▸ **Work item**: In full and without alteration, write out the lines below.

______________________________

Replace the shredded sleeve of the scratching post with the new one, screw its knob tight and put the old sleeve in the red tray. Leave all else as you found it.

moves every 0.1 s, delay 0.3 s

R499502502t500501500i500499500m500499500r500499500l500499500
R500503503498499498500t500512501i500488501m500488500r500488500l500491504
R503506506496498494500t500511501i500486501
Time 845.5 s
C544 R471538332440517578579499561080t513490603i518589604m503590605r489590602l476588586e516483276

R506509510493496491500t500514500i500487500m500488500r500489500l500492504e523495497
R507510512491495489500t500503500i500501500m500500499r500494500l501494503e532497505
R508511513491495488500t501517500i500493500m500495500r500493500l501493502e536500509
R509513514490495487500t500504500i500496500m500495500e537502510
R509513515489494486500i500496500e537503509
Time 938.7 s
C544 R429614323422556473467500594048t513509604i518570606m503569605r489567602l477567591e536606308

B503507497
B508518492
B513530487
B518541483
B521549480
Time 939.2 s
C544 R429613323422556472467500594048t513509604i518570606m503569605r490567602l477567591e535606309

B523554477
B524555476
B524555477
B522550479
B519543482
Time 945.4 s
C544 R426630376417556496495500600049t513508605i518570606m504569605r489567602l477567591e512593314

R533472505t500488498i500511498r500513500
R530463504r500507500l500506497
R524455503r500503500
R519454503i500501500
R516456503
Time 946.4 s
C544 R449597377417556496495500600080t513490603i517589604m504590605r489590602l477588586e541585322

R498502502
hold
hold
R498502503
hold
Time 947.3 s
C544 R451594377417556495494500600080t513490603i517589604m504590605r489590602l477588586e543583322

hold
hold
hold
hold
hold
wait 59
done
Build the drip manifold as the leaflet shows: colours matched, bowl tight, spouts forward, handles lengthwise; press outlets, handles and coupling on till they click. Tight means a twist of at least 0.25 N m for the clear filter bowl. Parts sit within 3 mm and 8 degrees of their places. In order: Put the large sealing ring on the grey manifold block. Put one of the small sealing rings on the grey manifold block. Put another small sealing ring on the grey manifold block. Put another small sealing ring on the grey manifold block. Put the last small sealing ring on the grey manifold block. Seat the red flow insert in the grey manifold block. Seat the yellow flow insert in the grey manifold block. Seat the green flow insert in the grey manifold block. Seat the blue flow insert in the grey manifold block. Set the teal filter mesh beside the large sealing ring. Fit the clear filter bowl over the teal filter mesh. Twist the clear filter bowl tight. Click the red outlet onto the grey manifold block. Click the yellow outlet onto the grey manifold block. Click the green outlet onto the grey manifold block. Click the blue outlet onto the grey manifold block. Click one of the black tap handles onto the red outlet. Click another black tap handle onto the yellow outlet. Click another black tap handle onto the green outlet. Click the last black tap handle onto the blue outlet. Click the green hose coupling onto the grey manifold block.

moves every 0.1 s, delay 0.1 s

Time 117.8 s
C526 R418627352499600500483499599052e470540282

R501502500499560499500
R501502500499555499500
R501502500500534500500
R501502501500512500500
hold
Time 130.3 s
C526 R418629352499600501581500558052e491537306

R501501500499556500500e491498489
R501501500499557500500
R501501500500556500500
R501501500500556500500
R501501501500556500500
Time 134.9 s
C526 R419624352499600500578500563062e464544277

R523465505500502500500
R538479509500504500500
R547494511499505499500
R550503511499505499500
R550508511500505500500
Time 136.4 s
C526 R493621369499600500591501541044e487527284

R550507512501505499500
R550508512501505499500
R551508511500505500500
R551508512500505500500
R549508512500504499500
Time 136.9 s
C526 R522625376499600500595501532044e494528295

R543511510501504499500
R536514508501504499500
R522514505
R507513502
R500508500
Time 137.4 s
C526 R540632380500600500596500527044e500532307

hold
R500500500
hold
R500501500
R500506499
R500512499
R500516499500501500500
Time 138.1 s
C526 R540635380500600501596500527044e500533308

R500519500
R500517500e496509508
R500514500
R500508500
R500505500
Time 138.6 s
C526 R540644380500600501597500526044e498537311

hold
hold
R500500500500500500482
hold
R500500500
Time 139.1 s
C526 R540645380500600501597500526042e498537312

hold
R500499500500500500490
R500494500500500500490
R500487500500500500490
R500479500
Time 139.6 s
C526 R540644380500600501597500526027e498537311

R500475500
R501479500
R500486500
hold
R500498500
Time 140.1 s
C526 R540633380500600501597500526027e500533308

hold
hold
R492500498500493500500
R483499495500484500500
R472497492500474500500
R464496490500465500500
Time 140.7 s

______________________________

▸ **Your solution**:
Replace the shredded sleeve of the scratching post with the new one, screw its knob tight and put the old sleeve in the red tray. Leave all else as you found it.

moves every 0.1 s, delay 0.3 s

R499502502t500501500i500499500m500499500r500499500l500499500
R500503503498499498500t500512501i500488501m500488500r500488500l500491504
R503506506496498494500t500511501i500486501
Time 845.5 s
C544 R471538332440517578579499561080t513490603i518589604m503590605r489590602l476588586e516483276

R506509510493496491500t500514500i500487500m500488500r500489500l500492504e523495497
R507510512491495489500t500503500i500501500m500500499r500494500l501494503e532497505
R508511513491495488500t501517500i500493500m500495500r500493500l501493502e536500509
R509513514490495487500t500504500i500496500m500495500e537502510
R509513515489494486500i500496500e537503509
Time 938.7 s
C544 R429614323422556473467500594048t513509604i518570606m503569605r489567602l477567591e536606308

B503507497
B508518492
B513530487
B518541483
B521549480
Time 939.2 s
C544 R429613323422556472467500594048t513509604i518570606m503569605r490567602l477567591e535606309

B523554477
B524555476
B524555477
B522550479
B519543482
Time 945.4 s
C544 R426630376417556496495500600049t513508605i518570606m504569605r489567602l477567591e512593314

R533472505t500488498i500511498r500513500
R530463504r500507500l500506497
R524455503r500503500
R519454503i500501500
R516456503
Time 946.4 s
C544 R449597377417556496495500600080t513490603i517589604m504590605r489590602l477588586e541585322

R498502502
hold
hold
R498502503
hold
Time 947.3 s
C544 R451594377417556495494500600080t513490603i517589604m504590605r489590602l477588586e543583322

hold
hold
hold
hold
hold
wait 59
done
Build the drip manifold as the leaflet shows: colours matched, bowl tight, spouts forward, handles lengthwise; press outlets, handles and coupling on till they click. Tight means a twist of at least 0.25 N m for the clear filter bowl. Parts sit within 3 mm and 8 degrees of their places. In order: Put the large sealing ring on the grey manifold block. Put one of the small sealing rings on the grey manifold block. Put another small sealing ring on the grey manifold block. Put another small sealing ring on the grey manifold block. Put the last small sealing ring on the grey manifold block. Seat the red flow insert in the grey manifold block. Seat the yellow flow insert in the grey manifold block. Seat the green flow insert in the grey manifold block. Seat the blue flow insert in the grey manifold block. Set the teal filter mesh beside the large sealing ring. Fit the clear filter bowl over the teal filter mesh. Twist the clear filter bowl tight. Click the red outlet onto the grey manifold block. Click the yellow outlet onto the grey manifold block. Click the green outlet onto the grey manifold block. Click the blue outlet onto the grey manifold block. Click one of the black tap handles onto the red outlet. Click another black tap handle onto the yellow outlet. Click another black tap handle onto the green outlet. Click the last black tap handle onto the blue outlet. Click the green hose coupling onto the grey manifold block.

moves every 0.1 s, delay 0.1 s

Time 117.8 s
C526 R418627352499600500483499599052e470540282

R501502500499560499500
R501502500499555499500
R501502500500534500500
R501502501500512500500
hold
Time 130.3 s
C526 R418629352499600501581500558052e491537306

R501501500499556500500e491498489
R501501500499557500500
R501501500500556500500
R501501500500556500500
R501501501500556500500
Time 134.9 s
C526 R419624352499600500578500563062e464544277

R523465505500502500500
R538479509500504500500
R547494511499505499500
R550503511499505499500
R550508511500505500500
Time 136.4 s
C526 R493621369499600500591501541044e487527284

R550507512501505499500
R550508512501505499500
R551508511500505500500
R551508512500505500500
R549508512500504499500
Time 136.9 s
C526 R522625376499600500595501532044e494528295

R543511510501504499500
R536514508501504499500
R522514505
R507513502
R500508500
Time 137.4 s
C526 R540632380500600500596500527044e500532307

hold
R500500500
hold
R500501500
R500506499
R500512499
R500516499500501500500
Time 138.1 s
C526 R540635380500600501596500527044e500533308

R500519500
R500517500e496509508
R500514500
R500508500
R500505500
Time 138.6 s
C526 R540644380500600501597500526044e498537311

hold
hold
R500500500500500500482
hold
R500500500
Time 139.1 s
C526 R540645380500600501597500526042e498537312

hold
R500499500500500500490
R500494500500500500490
R500487500500500500490
R500479500
Time 139.6 s
C526 R540644380500600501597500526027e498537311

R500475500
R501479500
R500486500
hold
R500498500
Time 140.1 s
C526 R540633380500600501597500526027e500533308

hold
hold
R492500498500493500500
R483499495500484500500
R472497492500474500500
R464496490500465500500
Time 140.7 s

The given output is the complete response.